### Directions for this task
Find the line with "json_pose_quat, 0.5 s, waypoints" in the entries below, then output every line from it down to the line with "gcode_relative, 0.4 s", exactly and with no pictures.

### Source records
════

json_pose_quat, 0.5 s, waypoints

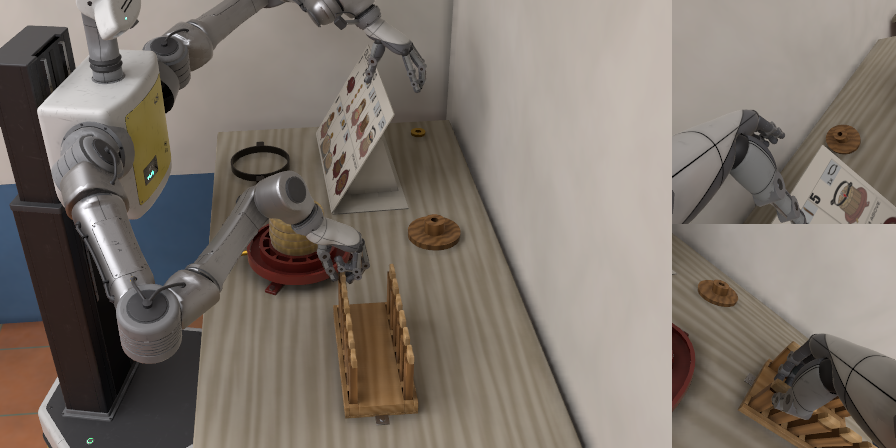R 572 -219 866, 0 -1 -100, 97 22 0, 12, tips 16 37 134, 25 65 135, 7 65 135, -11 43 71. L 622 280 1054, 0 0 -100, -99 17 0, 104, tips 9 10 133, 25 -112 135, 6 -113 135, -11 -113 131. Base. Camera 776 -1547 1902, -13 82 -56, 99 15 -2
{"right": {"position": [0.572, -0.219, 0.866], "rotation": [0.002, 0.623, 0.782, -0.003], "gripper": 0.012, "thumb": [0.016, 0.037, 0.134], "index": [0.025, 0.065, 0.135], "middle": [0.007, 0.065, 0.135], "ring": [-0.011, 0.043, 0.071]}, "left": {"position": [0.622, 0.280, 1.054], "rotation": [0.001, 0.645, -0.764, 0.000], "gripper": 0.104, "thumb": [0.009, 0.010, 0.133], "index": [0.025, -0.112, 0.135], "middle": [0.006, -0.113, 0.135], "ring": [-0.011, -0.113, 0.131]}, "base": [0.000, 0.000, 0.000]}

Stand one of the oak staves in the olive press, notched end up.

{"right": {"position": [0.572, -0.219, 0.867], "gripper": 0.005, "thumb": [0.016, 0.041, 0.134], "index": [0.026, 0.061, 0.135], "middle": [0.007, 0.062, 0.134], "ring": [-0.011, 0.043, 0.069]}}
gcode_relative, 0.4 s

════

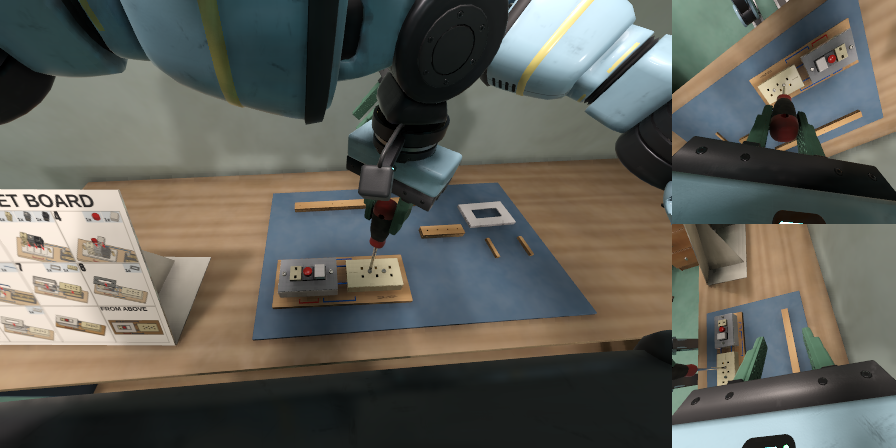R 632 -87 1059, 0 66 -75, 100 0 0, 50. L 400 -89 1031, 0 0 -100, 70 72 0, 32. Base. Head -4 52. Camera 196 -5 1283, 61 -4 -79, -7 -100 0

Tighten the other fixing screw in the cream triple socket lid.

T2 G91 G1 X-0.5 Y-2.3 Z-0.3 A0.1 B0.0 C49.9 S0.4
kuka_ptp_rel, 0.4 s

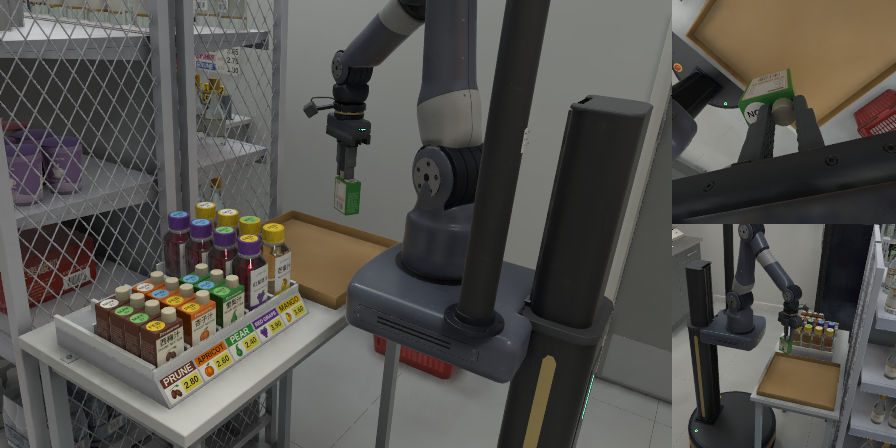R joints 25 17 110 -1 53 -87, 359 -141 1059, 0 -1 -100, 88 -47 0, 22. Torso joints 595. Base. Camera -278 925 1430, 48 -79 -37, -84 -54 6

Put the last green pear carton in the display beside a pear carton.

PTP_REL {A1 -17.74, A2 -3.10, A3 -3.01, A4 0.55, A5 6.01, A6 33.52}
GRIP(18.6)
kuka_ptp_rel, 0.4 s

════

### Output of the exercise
json_pose_quat, 0.5 s, waypoints

R 572 -219 866, 0 -1 -100, 97 22 0, 12, tips 16 37 134, 25 65 135, 7 65 135, -11 43 71. L 622 280 1054, 0 0 -100, -99 17 0, 104, tips 9 10 133, 25 -112 135, 6 -113 135, -11 -113 131. Base. Camera 776 -1547 1902, -13 82 -56, 99 15 -2
{"right": {"position": [0.572, -0.219, 0.866], "rotation": [0.002, 0.623, 0.782, -0.003], "gripper": 0.012, "thumb": [0.016, 0.037, 0.134], "index": [0.025, 0.065, 0.135], "middle": [0.007, 0.065, 0.135], "ring": [-0.011, 0.043, 0.071]}, "left": {"position": [0.622, 0.280, 1.054], "rotation": [0.001, 0.645, -0.764, 0.000], "gripper": 0.104, "thumb": [0.009, 0.010, 0.133], "index": [0.025, -0.112, 0.135], "middle": [0.006, -0.113, 0.135], "ring": [-0.011, -0.113, 0.131]}, "base": [0.000, 0.000, 0.000]}

Stand one of the oak staves in the olive press, notched end up.

{"right": {"position": [0.572, -0.219, 0.867], "gripper": 0.005, "thumb": [0.016, 0.041, 0.134], "index": [0.026, 0.061, 0.135], "middle": [0.007, 0.062, 0.134], "ring": [-0.011, 0.043, 0.069]}}
gcode_relative, 0.4 s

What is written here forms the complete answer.